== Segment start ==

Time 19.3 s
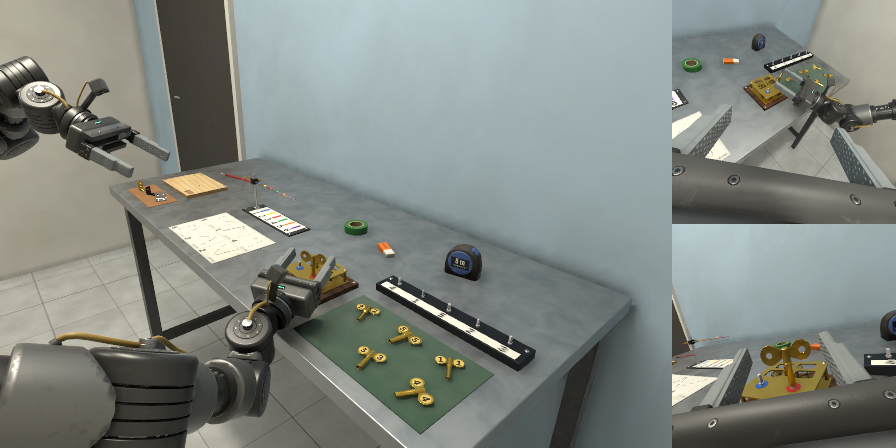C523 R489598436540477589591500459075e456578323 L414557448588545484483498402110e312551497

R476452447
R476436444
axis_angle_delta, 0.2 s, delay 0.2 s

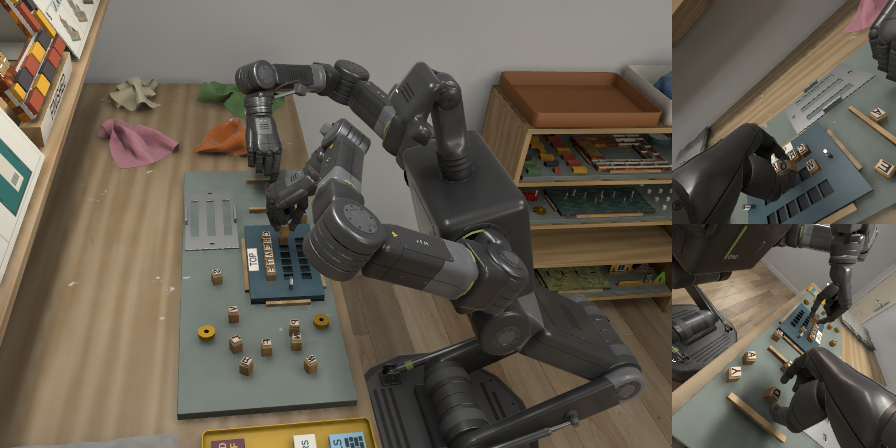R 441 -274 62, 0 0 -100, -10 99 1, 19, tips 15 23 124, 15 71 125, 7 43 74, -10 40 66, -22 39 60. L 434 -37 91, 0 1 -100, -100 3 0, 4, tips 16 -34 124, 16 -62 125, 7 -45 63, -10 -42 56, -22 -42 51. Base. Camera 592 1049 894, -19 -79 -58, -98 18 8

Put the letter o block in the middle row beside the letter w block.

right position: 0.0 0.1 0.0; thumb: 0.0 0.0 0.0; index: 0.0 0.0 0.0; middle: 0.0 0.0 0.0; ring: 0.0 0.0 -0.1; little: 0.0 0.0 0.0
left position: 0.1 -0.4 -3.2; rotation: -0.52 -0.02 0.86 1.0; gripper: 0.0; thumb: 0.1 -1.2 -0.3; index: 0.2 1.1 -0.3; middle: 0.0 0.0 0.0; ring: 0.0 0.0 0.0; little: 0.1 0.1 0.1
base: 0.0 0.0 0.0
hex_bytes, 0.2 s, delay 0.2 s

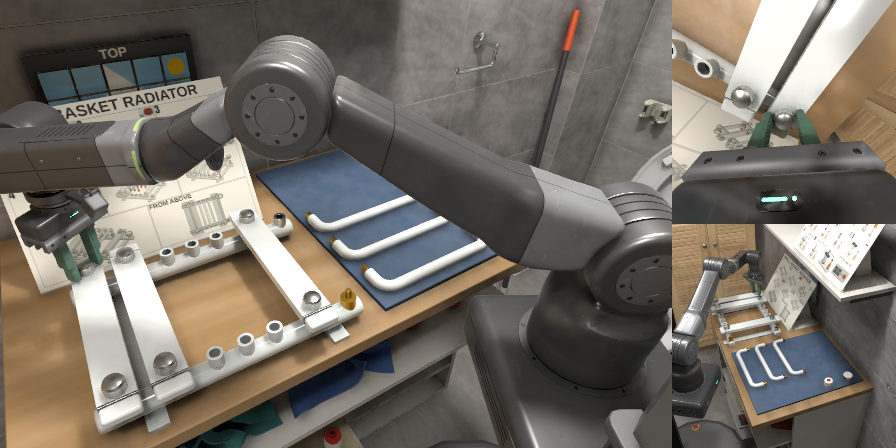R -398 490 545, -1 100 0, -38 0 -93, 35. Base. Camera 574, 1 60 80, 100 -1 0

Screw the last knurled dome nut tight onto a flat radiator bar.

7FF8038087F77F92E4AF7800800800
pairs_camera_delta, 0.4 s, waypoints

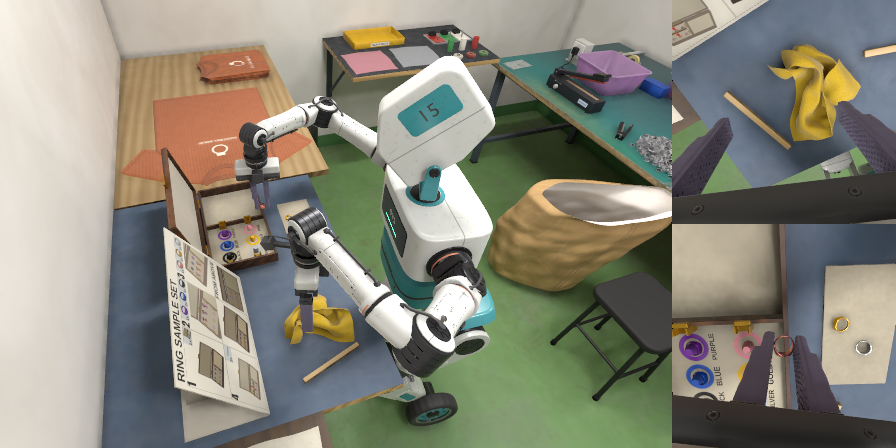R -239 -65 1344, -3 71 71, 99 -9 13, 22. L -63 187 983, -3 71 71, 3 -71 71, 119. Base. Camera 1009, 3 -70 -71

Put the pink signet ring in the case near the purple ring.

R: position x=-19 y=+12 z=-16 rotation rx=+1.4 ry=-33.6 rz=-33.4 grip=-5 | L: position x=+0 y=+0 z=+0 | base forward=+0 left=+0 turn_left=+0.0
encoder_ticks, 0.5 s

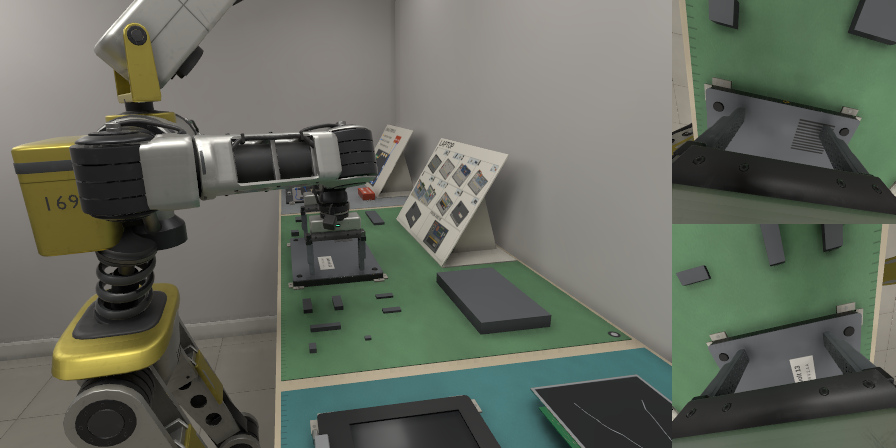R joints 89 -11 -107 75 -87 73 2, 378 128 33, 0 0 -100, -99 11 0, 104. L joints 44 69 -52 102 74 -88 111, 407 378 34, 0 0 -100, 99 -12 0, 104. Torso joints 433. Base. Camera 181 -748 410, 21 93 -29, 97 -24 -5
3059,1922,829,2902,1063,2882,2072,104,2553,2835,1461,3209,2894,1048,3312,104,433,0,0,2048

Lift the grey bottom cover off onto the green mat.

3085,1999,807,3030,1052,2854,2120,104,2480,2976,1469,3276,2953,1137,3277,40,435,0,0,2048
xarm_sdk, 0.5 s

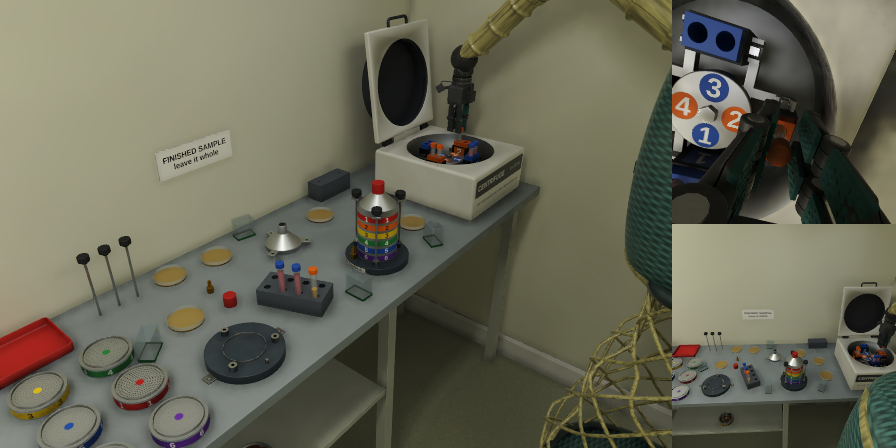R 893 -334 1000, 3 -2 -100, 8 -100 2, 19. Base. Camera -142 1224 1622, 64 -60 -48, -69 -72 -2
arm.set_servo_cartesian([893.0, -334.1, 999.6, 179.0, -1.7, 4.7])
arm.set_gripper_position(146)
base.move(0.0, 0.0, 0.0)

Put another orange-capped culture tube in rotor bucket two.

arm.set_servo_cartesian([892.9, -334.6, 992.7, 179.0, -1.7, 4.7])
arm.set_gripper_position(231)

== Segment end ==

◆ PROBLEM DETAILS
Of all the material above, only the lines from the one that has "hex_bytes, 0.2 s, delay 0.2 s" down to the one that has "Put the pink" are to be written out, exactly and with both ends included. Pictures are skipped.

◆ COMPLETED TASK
hex_bytes, 0.2 s, delay 0.2 s

R -398 490 545, -1 100 0, -38 0 -93, 35. Base. Camera 574, 1 60 80, 100 -1 0

Screw the last knurled dome nut tight onto a flat radiator bar.

7FF8038087F77F92E4AF7800800800
pairs_camera_delta, 0.4 s, waypoints

R -239 -65 1344, -3 71 71, 99 -9 13, 22. L -63 187 983, -3 71 71, 3 -71 71, 119. Base. Camera 1009, 3 -70 -71

Put the pink signet ring in the case near the purple ring.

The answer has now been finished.